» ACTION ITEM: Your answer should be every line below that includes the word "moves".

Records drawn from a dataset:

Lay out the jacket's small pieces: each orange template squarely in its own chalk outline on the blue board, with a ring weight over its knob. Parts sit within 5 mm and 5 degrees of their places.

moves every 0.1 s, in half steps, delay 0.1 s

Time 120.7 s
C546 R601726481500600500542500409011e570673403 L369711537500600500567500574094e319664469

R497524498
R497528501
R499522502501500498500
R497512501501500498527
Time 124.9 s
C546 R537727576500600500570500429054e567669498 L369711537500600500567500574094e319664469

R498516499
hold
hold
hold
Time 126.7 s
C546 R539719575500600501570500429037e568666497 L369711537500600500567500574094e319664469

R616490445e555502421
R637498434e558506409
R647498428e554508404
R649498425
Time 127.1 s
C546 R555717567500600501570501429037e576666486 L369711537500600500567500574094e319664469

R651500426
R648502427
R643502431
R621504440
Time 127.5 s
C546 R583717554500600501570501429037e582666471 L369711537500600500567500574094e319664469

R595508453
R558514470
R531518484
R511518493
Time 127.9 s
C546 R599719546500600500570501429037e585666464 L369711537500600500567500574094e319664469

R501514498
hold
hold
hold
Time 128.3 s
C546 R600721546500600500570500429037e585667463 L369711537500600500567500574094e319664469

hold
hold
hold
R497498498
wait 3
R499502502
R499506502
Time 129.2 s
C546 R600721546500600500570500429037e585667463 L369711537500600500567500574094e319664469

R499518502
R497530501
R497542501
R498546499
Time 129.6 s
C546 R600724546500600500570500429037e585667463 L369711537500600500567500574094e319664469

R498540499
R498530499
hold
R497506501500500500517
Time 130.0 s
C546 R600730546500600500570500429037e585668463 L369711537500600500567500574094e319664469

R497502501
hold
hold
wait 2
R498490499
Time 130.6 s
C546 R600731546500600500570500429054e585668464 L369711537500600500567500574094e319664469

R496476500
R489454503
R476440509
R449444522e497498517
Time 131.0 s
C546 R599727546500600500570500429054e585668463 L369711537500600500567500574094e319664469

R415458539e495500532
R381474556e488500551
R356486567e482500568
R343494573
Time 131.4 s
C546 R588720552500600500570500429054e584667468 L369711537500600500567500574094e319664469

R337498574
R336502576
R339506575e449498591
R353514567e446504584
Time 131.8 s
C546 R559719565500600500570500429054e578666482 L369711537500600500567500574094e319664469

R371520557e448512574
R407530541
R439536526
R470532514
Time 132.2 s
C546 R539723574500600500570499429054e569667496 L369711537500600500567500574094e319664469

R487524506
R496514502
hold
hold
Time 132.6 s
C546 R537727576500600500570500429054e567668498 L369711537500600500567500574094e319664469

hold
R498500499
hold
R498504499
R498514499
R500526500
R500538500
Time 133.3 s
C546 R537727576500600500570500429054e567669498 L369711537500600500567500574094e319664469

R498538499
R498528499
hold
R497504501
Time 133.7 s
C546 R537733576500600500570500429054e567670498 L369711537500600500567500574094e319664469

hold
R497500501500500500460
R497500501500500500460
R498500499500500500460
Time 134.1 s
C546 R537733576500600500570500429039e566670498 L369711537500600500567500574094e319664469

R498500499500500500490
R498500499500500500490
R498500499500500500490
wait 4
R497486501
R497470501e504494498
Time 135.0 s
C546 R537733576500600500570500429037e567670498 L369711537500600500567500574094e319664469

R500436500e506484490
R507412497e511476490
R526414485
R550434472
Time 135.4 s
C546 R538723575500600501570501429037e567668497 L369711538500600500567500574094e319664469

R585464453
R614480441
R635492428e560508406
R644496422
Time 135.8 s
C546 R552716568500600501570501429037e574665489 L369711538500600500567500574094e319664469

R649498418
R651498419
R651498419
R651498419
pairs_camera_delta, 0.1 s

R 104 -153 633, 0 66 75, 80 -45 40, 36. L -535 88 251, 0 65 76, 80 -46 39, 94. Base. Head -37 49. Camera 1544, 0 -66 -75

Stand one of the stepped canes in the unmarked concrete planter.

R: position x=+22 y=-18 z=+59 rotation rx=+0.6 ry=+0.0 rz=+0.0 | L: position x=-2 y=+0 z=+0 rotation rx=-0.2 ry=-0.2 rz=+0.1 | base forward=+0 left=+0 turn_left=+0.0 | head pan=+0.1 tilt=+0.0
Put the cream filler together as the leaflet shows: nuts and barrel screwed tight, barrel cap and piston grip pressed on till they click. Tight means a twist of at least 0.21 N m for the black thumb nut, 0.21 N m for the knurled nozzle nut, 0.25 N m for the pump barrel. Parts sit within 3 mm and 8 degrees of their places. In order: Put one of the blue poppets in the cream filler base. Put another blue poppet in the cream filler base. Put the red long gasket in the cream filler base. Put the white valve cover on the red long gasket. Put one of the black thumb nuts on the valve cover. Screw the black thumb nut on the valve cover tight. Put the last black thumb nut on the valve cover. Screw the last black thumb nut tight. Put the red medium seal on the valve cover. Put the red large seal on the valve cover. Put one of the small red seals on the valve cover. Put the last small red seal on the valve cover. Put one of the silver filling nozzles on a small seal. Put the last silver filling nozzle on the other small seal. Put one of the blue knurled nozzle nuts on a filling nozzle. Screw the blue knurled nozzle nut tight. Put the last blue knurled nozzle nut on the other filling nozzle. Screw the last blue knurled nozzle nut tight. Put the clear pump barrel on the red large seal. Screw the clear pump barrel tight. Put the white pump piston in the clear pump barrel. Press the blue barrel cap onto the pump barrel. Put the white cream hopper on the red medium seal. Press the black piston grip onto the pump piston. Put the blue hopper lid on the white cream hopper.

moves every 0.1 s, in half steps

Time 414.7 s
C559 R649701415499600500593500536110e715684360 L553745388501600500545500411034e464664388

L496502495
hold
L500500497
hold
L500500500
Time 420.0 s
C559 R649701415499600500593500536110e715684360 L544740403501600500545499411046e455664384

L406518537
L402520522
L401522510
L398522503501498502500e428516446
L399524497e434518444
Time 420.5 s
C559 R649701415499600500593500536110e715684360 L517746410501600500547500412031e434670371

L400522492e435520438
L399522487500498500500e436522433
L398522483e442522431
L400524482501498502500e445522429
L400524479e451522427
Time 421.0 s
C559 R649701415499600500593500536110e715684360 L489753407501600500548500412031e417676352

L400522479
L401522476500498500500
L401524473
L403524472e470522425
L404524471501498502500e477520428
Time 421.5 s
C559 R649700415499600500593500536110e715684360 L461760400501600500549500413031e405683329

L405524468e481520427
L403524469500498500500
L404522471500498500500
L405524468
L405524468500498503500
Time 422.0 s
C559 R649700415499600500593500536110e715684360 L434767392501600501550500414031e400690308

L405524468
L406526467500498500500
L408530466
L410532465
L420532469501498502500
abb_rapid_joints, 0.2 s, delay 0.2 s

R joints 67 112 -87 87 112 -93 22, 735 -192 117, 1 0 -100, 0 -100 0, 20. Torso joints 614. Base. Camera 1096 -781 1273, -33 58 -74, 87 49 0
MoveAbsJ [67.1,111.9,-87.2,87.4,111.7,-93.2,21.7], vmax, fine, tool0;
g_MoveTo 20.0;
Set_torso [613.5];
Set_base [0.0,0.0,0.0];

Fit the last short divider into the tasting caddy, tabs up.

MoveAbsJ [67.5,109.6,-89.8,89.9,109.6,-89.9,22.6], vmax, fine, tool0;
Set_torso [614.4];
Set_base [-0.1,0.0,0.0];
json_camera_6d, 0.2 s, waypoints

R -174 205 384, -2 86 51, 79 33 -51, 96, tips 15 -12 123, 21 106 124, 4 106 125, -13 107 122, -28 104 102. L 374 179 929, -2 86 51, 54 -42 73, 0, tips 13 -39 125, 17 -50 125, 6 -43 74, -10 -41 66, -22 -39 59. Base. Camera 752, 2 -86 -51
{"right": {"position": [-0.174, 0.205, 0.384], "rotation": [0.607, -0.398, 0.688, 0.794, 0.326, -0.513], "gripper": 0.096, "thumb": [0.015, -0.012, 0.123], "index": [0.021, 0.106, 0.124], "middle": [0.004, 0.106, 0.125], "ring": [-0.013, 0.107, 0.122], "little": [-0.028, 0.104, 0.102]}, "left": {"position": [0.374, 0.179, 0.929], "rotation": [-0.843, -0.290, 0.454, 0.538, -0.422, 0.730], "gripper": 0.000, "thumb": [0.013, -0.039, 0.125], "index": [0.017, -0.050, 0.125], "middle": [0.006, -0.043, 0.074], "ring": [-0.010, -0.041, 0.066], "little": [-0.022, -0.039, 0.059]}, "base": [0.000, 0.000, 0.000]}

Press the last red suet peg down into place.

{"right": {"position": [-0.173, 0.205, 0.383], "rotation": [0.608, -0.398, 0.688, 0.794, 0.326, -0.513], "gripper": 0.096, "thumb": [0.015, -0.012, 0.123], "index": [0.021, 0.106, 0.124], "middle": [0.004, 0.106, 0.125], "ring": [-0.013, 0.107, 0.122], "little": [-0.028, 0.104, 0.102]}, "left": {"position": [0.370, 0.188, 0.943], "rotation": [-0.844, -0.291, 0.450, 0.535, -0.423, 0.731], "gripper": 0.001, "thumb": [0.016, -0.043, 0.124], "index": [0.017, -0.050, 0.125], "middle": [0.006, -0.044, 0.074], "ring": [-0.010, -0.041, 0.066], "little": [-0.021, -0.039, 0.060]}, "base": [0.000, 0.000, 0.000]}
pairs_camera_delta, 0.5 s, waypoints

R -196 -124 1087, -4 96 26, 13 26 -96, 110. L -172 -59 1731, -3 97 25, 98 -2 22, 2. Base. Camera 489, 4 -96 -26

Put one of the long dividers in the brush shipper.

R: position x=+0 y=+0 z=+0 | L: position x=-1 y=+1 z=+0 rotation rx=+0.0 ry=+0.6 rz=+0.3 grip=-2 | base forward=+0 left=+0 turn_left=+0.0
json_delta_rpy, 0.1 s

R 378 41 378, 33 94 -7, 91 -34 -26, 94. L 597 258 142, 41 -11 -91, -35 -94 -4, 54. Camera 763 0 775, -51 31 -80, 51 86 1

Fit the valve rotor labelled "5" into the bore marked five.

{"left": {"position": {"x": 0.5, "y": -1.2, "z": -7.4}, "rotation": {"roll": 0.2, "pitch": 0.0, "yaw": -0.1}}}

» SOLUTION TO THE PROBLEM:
moves every 0.1 s, in half steps, delay 0.1 s
moves every 0.1 s, in half steps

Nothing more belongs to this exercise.